More strikingly, stamp duty is not confined to land transactions.
It is being levied on the entire value of the industrial unit, including land, buildings, and even plant and machinery – an interpretation that finds no basis in the policy itself.
The consequence is a massive and arbitrary financial burden on enterprises, particularly MSMEs.
The process through which this liability is determined further exposes the administrative dysfunction.
Cases are referred to the Superintending Engineer (R&B) for valuation of buildings and to the Superintending Engineer (Mechanical) for assessing the cost of plant and machinery.
From there, files move through a bureaucratic chain – from Superintending Engineers to Executive Engineers, then to Assistant Executive Engineers, Assistant Engineers, and finally Junior Engineers.

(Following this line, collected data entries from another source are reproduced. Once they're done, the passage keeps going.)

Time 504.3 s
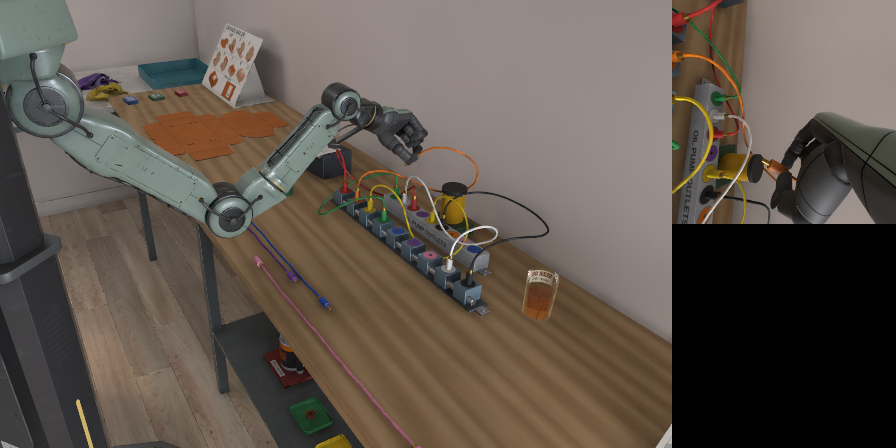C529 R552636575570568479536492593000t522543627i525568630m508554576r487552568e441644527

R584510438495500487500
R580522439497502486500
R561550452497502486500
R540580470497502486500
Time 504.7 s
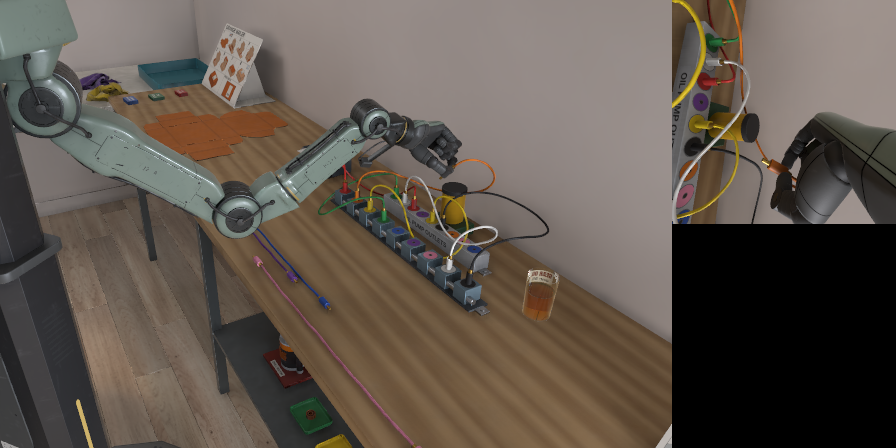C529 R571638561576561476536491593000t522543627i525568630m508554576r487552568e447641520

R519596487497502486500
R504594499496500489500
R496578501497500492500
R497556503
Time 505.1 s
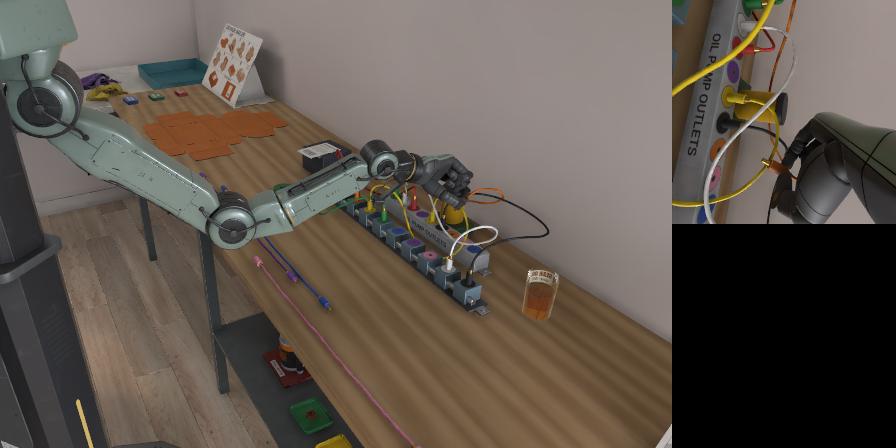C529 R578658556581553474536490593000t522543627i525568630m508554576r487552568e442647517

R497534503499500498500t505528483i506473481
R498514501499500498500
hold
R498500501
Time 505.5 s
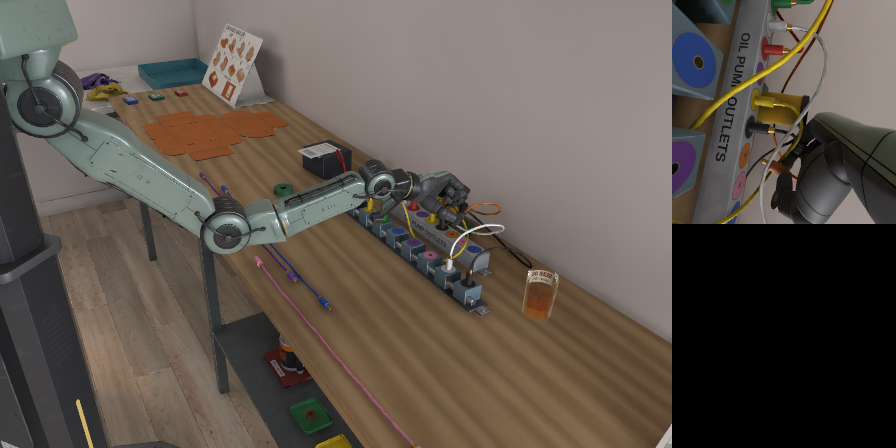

What should be a straightforward determination turns into a prolonged exercise stretching over months, often more than a year.
This is not merely procedural delay – it is a systemic obstruction to business continuity and growth.
Enterprises seeking to restructure for capital infusion, expansion, or formalisation are instead trapped in a cycle of valuation, approvals, and financial demands that stall decision-making.
The financial impact is already visible.
It is reported that over Rs.80 lakh has been collected from MSMEs in Kashmir under this regime – collections that have no parallel in the Jammu region.
A policy meant to incentivise industrial growth is thus being used to penalise existing local enterprises, raising serious concerns of discrimination, inconsistency, and erosion of policy credibility.
When the issue was taken up by apex business organisations, the Directorate indicated that it had referred the matter to the Administrative Department for clarification.
Yet, nearly a year later, no formal clarification has emerged. The matter continues to move across administrative layers – Minister, Commissioner, Secretary, and Law Department – without resolution.
This prolonged indecision is particularly striking given that the Administrative Department itself authored the policy. If a simple provision requires a year of “clarification,” the question is unavoidable: is the ambiguity genuine, or is it being sustained?
The implications go beyond delay.
Any policy incentive must be uniform, predictable, and non-discriminatory. Selective application – where one region benefits and another is burdened – undermines not only policy integrity but also investor confidence.
It also contradicts national reform principles aimed at ensuring fairness and consistency in industrial governance. Equally concerning is the narrowing of the exemption’s scope. There is no logical basis to exclude changes in constitution, internal restructuring, or mortgage transactions, particularly where ownership remains substantially unchanged. Similarly, units operating on private land and sectors like tourism – granted industrial status – are denied parity without justification.
What emerges is a clear pattern: policy clarity at the top, administrative distortion at the ground level.
Incentives exist on paper but are neutralised in practice through procedural hurdles, inflated valuations, and repeated financial impositions on the same asset.
Even national oversight bodies have begun to take note.
The Comptroller and Auditor General of India (CAG), following complaints on Ease of Doing Business, has reportedly received adverse feedback from Kashmir regarding delays and discriminatory practices.
Its findings are awaited, but the reality on the ground is already evident.
In effect, the Industries and Commerce Department’s role as a facilitator of industrial growth stands compromised. Instead of enabling enterprise, it appears entangled in procedural excess, interpretational rigidity, and revenue-driven practices.
The narrative of ‘Ease of Doing Business’ thus remains largely cosmetic – more projection than performance.
For entrepreneurs in Jammu and Kashmir, particularly in Kashmir, the conclusion is stark: the same land allotted as an incentive is being monetised repeatedly, and every step toward growth is met with delay, discretion, and cost.